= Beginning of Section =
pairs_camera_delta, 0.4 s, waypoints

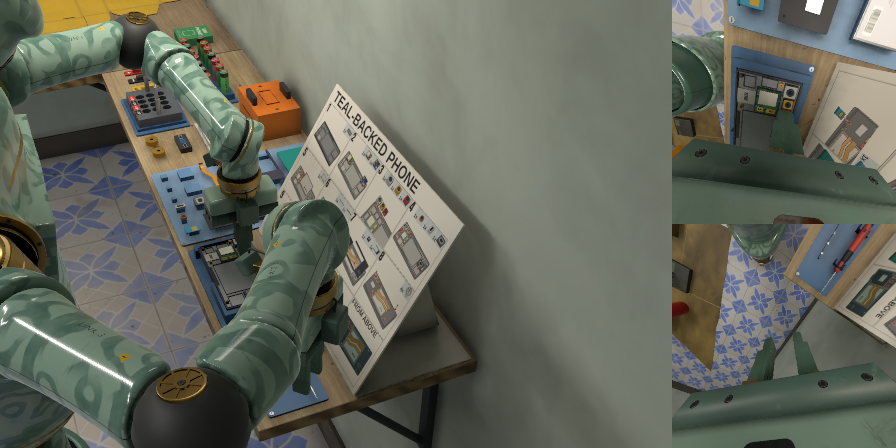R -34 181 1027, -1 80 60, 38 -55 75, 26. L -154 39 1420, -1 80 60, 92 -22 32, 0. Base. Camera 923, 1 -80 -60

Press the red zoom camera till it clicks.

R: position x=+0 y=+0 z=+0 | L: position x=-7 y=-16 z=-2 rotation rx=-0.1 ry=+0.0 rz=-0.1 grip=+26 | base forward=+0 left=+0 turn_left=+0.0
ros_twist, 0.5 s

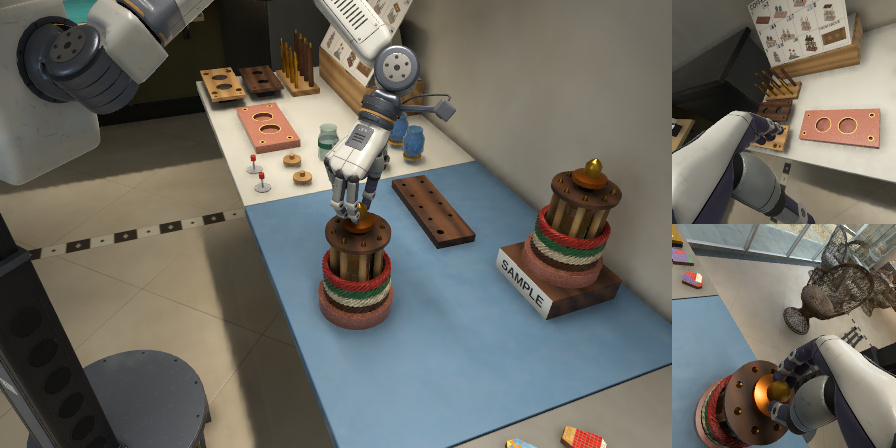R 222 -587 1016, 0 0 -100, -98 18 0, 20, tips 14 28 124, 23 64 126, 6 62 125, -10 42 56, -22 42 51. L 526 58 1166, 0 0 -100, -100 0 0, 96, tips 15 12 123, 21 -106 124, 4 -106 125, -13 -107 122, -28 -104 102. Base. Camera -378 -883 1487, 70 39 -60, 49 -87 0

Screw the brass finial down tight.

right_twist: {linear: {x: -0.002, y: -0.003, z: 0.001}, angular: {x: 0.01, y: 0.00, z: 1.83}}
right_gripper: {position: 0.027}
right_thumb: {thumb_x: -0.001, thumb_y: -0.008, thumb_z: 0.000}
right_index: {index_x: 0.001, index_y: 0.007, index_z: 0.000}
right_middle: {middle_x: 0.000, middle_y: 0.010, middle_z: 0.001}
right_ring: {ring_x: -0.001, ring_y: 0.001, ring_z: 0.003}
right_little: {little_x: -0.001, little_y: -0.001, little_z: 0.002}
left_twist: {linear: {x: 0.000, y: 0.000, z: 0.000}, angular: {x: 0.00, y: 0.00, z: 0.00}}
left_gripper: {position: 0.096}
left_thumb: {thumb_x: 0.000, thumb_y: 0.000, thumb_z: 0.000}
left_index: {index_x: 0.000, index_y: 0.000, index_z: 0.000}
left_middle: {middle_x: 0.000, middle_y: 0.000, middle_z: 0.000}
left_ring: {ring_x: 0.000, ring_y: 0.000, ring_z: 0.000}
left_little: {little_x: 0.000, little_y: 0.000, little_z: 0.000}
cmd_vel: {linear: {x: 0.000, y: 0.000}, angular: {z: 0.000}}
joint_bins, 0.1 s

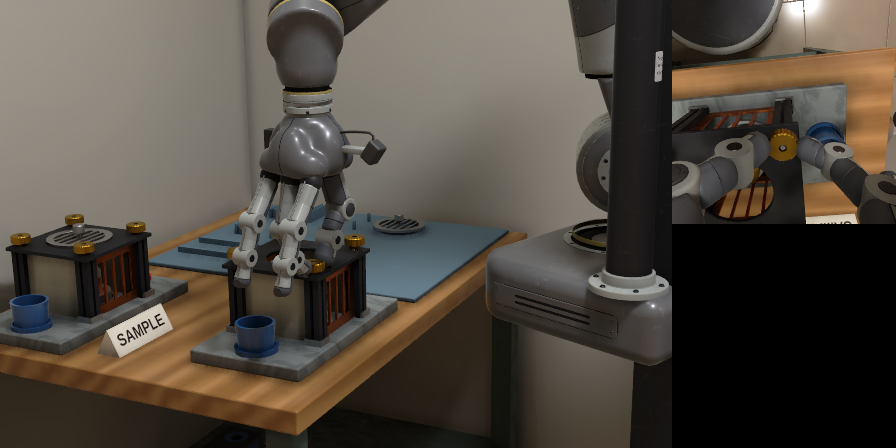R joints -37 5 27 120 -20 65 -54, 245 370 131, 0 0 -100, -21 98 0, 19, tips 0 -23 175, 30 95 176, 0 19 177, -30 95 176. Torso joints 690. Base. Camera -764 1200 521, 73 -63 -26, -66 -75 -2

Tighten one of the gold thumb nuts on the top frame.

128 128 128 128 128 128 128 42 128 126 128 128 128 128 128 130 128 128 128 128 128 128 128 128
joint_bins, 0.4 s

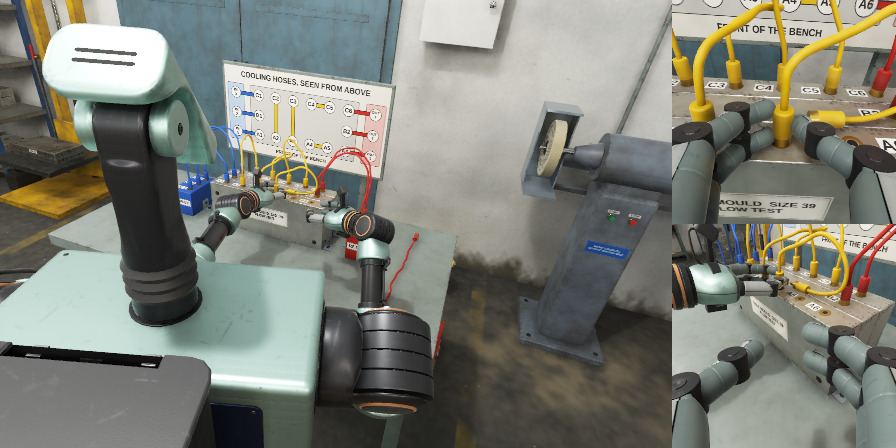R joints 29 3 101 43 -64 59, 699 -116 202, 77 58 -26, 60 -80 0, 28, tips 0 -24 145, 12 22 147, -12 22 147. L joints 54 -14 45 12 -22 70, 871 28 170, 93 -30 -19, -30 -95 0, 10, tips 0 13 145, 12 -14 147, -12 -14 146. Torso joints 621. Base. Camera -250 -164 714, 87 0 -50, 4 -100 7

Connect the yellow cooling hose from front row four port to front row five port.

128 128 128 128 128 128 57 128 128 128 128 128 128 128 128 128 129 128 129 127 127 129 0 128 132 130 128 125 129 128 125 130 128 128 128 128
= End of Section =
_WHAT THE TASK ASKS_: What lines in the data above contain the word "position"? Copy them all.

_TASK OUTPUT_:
R: position x=+0 y=+0 z=+0 | L: position x=-7 y=-16 z=-2 rotation rx=-0.1 ry=+0.0 rz=-0.1 grip=+26 | base forward=+0 left=+0 turn_left=+0.0
right_gripper: {position: 0.027}
left_gripper: {position: 0.096}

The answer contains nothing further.